The iShares Core High Dividend ETF is another good option with a strong dividend yield.
Dividend ETFs are popular with investors because they can create a passive income, and while you can invest enough in the fund to ensure that you get good quarterly returns, it would be unwise to rely on them for your everyday living costs as they are not guaranteed to give value.
Any investment into the financial markets should be considered risky, and although ETFs are a good way to diversify your portfolio, they still have an element of risk that you might not be prepared for.
Although most dividend-yielding ETFs pay quarterly (like the underlying securities), there are some that pay monthly, including Global X SuperDividend ETF, Global X SuperDividend US ETF and the Invesco S&P 500 High Dividend Low Volatility ETF.
Investing a specific amount in a single dividend stock might yield higher dividends, but it is considerably riskier than diversifying and investing the same amount in an ETF that includes that stock in the holdings.
The risk is spread across different securities, often across different sectors, which means that if the prices drop on one stock, you should be buoyed by the performance of assets in other areas.
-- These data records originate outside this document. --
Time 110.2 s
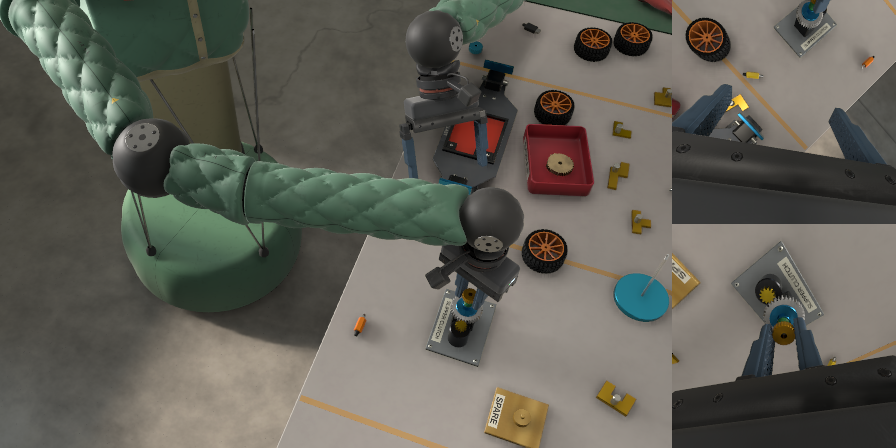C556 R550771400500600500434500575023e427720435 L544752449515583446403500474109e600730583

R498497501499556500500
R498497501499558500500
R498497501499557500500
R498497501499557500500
With average dividend yields around 4-5%, you need to reinvest dividends for a while to build a passive income of $500 a month – unless you are investing six-figure sums into your portfolios to start with. This compounding value will add more yield, but it does take a while to build up.
Choosing ETFs for your portfolio is a great way to not only simplify your investments but also to diversify – reducing the overall risk. However, you can use dividend-paying ETFs to add passive income to your investment, paying regularly throughout the lifetime of your holding.
Choosing the right dividend paying ETF means understanding how much you will need to invest, what the ETF is tracking, and what yield you can expect (and how often it is paid).
Above are some of the things that you need to consider before investing in a dividend ETF, but always remember to never invest more than you can afford to lose.